US 11,887,313 B2
Computing platform using machine learning for foreground mask estimation
Hugh Ross Sanderson, Shenton Park (AU); Henrik Levring, Manila (PH); and Julien Charles Flack, Swanbourne (AU)
Assigned to SplitmediaLabs Limited, Kwun Tong (HK)
Appl. No. 18/247,308
Filed by SplitmediaLabs Limited, Kwun Tong (HK)
PCT Filed Sep. 26, 2021, PCT No. PCT/CN2021/120724
§ 371(c)(1), (2) Date Mar. 30, 2023,
PCT Pub. No. WO2022/068735, PCT Pub. Date Apr. 7, 2022.
Claims priority of provisional application 63/085,285, filed on Sep. 30, 2020.
Prior Publication US 2023/0267620 A1, Aug. 24, 2023
Int. Cl. G06T 7/194 (2017.01); G06V 20/40 (2022.01); G06V 10/82 (2022.01); G06V 10/774 (2022.01)

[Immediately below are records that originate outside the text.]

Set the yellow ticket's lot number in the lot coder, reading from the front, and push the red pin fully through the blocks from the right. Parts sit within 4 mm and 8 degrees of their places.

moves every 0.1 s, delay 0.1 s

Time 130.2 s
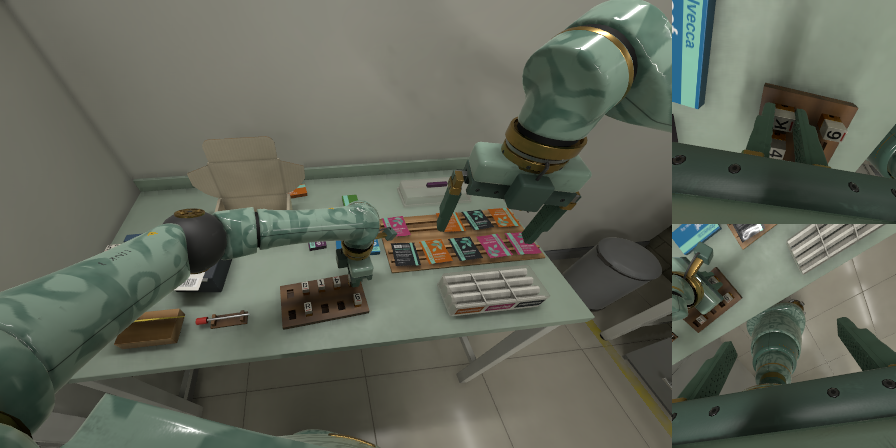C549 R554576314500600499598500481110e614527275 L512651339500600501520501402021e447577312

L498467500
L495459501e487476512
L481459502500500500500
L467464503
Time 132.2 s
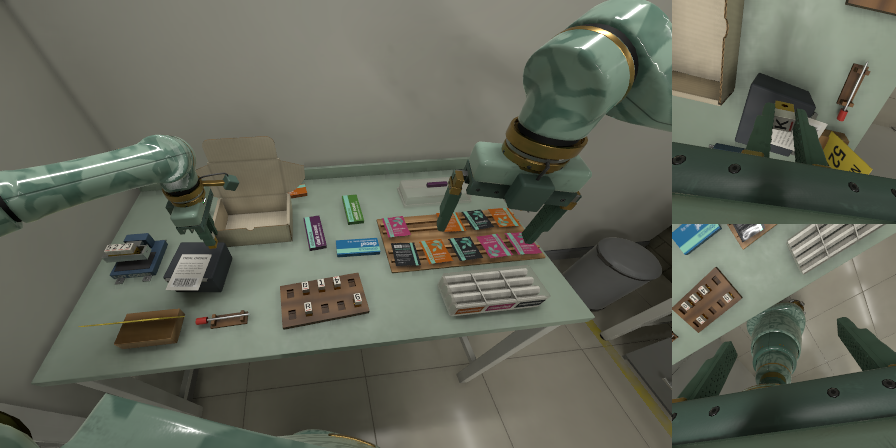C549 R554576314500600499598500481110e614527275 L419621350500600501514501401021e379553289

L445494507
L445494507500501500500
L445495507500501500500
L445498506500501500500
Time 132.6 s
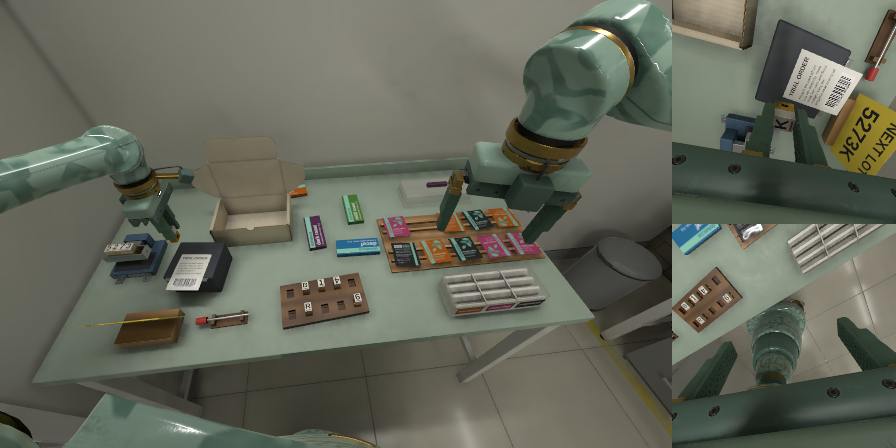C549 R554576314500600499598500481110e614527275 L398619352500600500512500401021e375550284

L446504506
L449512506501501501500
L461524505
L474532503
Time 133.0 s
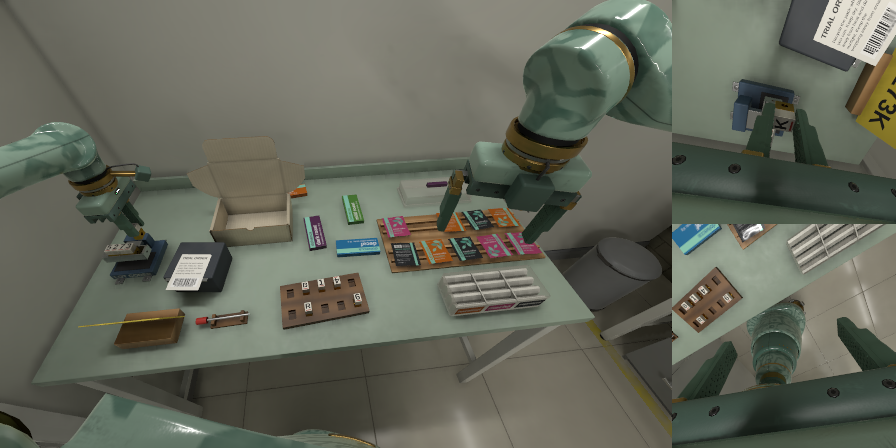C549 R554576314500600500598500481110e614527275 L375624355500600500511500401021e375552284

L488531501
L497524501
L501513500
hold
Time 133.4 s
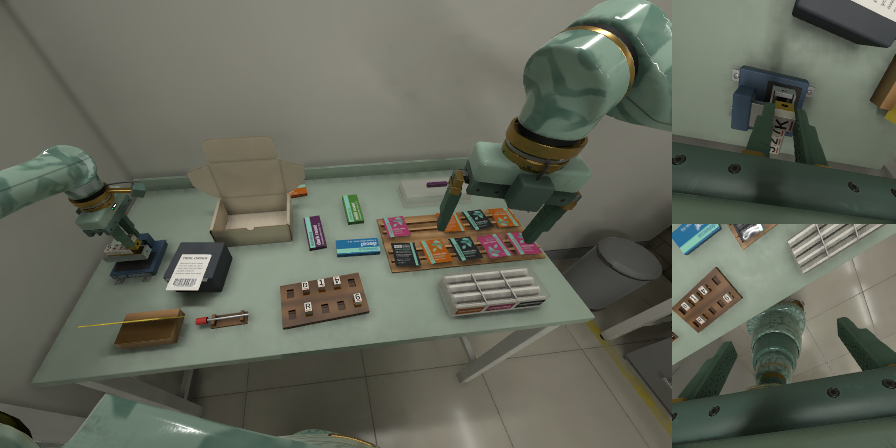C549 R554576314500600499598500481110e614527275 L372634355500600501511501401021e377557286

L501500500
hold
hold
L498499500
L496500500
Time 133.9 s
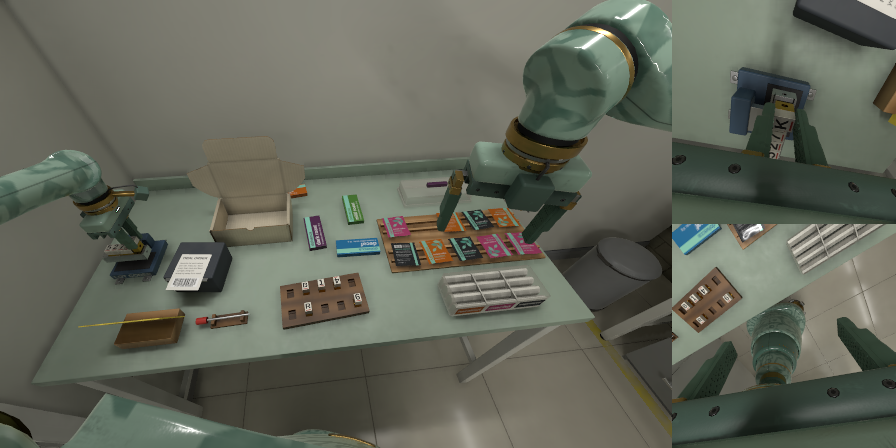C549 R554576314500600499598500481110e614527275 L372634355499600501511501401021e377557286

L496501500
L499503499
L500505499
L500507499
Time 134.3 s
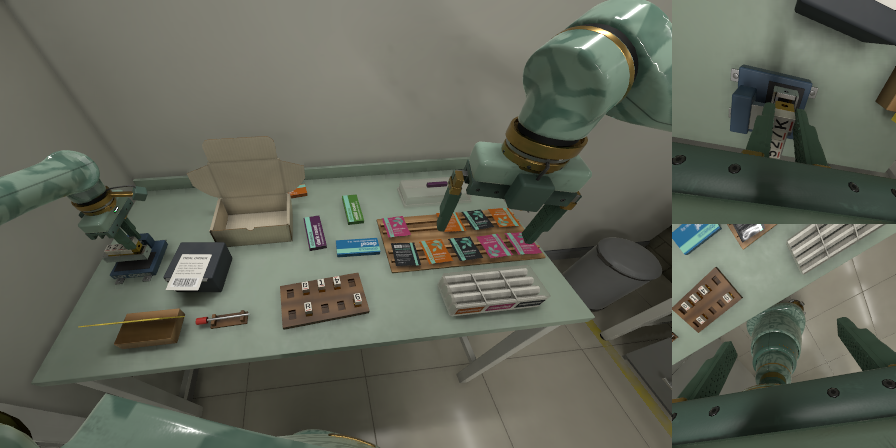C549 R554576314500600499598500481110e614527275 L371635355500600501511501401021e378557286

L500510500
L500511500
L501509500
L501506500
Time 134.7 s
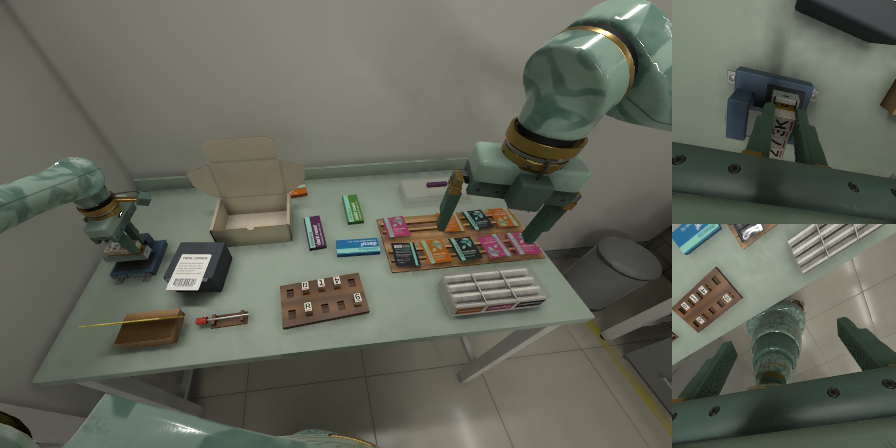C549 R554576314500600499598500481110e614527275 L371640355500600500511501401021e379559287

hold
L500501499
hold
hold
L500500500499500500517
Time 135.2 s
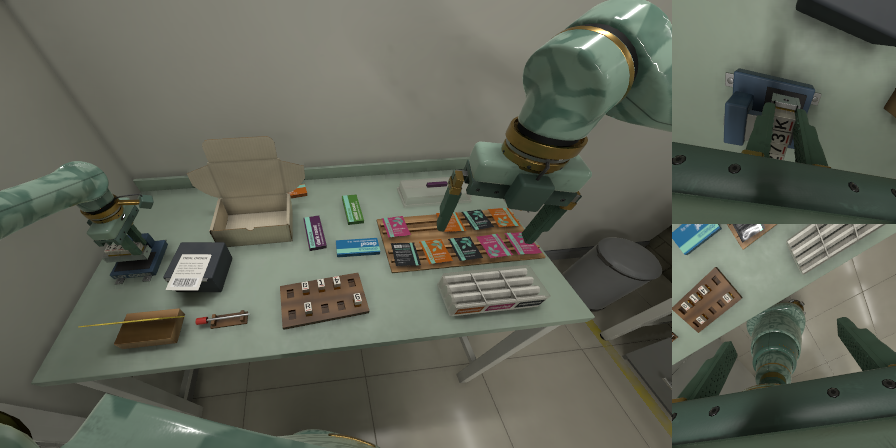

CPC G06T 7/194 (2017.01) [G06V 10/774 (2022.01); G06V 10/82 (2022.01); G06V 20/49 (2022.01); G06T 2200/24 (2013.01); G06T 2207/10016 (2013.01); G06T 2207/10024 (2013.01); G06T 2207/20076 (2013.01); G06T 2207/20081 (2013.01); G06T 2207/20084 (2013.01)] 20 Claims
OG exemplary drawing
 
1. A computing platform comprising:
at least one processor;
a communication interface communicatively coupled to the at least one processor; and
memory storing computer-readable instructions that, when executed by the at least one processor, cause the computing platform to:
receive a set of images and corresponding ground truth foreground masks;
train, using the set of images and corresponding ground truth foreground masks, a first neural network to distinguish between image foregrounds and backgrounds, wherein training the first neural network results in a first set of foreground masks each corresponding to an image of the set of images, wherein distinguishing between the image foregrounds and the backgrounds comprises separating an identified subject of a video from a corresponding background, and wherein training the first neural network comprises training the first neural network using a first subset of the set of images corresponding to a first resolution and a first component configuration and a second subset of the set of images corresponding to a second resolution and a second component configuration;
estimate, for each image of the set of images and based on the foreground mask inferred by the first neural network, and images from a sequence temporarily related to the image, a first background clean plate;
train, using the set of images, the first background clean plates, and a set of corresponding ground truth mask images, a second neural network, wherein training the second neural network configures the second neural network to output foreground masks based on video input information; and
deploy, to an implementation computing device, the second neural network.